PIC_URL_FILE=PicUrl.tmp


PIC_DOWN_LOG=PicDown.log


PIC_INFO_FILE1=PicInfo1.tmp


PIC_INFO_FILE2=PicInfo2.tmp


PIC_INFO_FILE3=PicInfoFinal.tmp




# ------------------------------------------------------------------ #


# ShowUsage()


# Show the usage of this script


# ------------------------------------------------------------------ #


ShowUsage()


{


echo "This script is used for automatic downloading pictures from MyPhoto board in the newsmth.net"
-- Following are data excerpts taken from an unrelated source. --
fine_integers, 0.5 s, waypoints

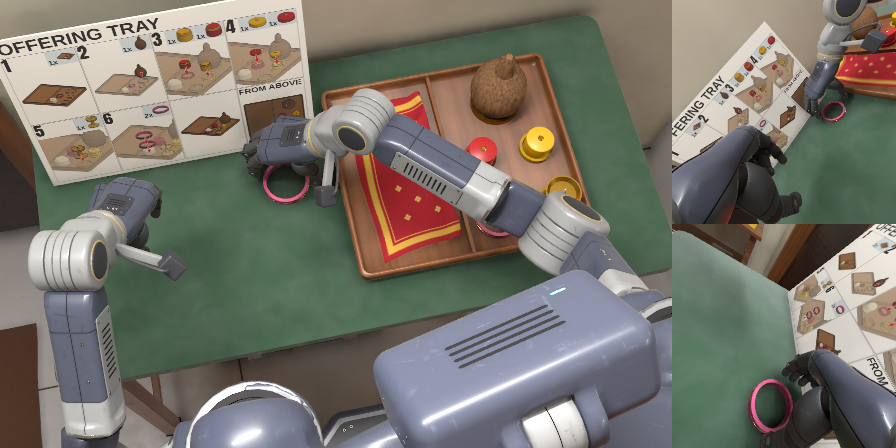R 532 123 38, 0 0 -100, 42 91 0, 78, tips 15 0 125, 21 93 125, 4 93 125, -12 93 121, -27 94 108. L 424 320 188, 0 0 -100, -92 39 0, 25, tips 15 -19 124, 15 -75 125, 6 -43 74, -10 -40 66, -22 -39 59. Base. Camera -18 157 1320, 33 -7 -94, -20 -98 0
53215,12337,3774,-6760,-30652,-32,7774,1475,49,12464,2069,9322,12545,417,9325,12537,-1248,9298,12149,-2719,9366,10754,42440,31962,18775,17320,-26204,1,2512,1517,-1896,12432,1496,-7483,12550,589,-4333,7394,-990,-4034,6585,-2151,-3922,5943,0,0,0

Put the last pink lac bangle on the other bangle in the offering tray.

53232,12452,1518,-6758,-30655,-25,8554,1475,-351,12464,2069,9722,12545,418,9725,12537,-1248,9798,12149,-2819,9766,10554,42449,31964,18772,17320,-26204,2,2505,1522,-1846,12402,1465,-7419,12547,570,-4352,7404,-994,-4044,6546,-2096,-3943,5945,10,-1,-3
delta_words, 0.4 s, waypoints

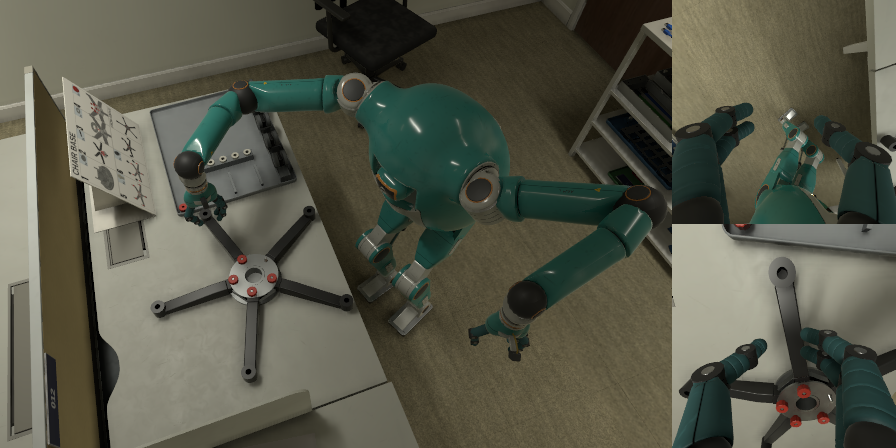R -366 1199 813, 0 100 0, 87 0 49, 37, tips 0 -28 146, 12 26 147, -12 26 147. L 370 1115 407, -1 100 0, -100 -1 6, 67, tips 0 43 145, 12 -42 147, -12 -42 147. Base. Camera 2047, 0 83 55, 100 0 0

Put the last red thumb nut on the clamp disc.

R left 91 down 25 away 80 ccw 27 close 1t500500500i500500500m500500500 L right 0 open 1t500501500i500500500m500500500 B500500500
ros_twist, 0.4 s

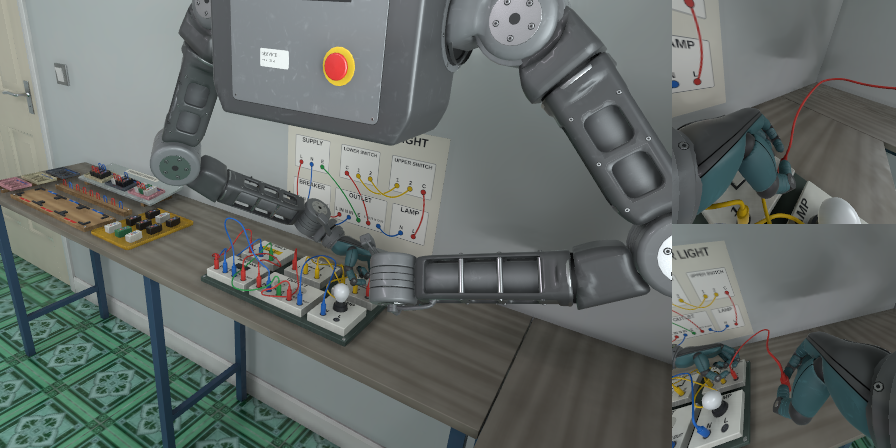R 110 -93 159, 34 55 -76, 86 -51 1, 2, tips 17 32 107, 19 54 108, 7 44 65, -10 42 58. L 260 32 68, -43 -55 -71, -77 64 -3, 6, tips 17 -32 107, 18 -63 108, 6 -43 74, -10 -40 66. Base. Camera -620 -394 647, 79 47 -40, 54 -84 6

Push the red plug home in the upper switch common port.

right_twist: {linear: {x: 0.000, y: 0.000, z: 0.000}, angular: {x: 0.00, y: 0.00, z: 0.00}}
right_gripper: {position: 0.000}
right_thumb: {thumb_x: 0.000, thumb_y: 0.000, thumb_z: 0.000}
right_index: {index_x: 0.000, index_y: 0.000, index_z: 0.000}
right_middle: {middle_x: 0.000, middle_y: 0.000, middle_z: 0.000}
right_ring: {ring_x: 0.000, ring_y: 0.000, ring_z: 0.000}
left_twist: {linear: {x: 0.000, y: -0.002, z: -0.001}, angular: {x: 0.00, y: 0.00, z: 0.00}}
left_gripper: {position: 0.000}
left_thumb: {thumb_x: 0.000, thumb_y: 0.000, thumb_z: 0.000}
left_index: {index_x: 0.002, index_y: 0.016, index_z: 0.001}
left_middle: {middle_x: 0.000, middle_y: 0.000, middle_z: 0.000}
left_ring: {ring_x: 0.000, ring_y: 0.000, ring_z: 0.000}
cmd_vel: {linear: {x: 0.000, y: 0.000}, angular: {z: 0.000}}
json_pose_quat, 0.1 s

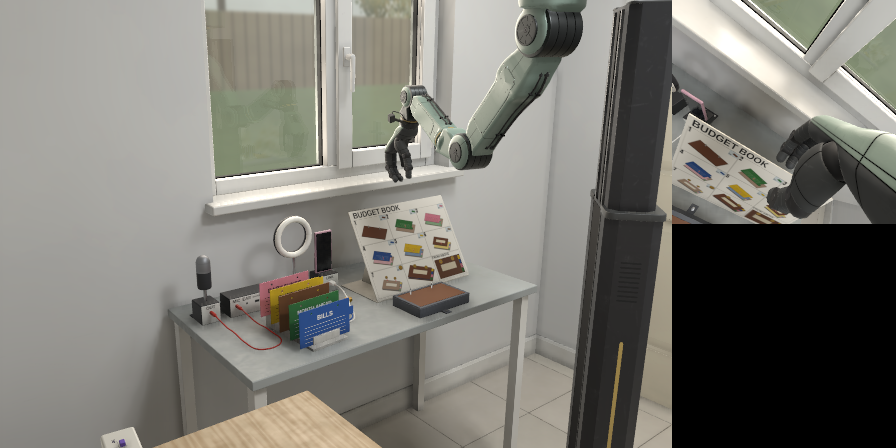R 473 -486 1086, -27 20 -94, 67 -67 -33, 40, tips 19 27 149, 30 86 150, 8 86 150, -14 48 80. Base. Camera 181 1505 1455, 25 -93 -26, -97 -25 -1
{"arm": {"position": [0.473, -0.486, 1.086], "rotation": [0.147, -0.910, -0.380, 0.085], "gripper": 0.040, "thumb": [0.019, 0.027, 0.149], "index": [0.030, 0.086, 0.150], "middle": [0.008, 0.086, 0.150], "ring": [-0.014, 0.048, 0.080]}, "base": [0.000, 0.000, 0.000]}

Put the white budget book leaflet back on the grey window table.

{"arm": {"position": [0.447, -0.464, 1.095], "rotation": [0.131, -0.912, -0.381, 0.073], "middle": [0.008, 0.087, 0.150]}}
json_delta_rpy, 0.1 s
echo " Usage: autoPicSmth.sh [days]"


echo " days: download all pictures of recent /days/ days. 3 for default."


echo " Example: ./autoPicSmth.sh 3"


}




# check arguments


if [ $# -gt 1 ]; then


ShowUsage


exit 1;


elif [ $# -eq 1 ]; then


DAYS_TO_DOWN=$1


fi




mkdir -p $WORKING_DIR


cd $WORKING_DIR




# Get the thread search result HTML page to local


SearchUrl="http://bbs4.newsmth.net/bbsbfind.php?q=1&board=MyPhoto&dt=${DAYS_TO_DOWN}&ag=1"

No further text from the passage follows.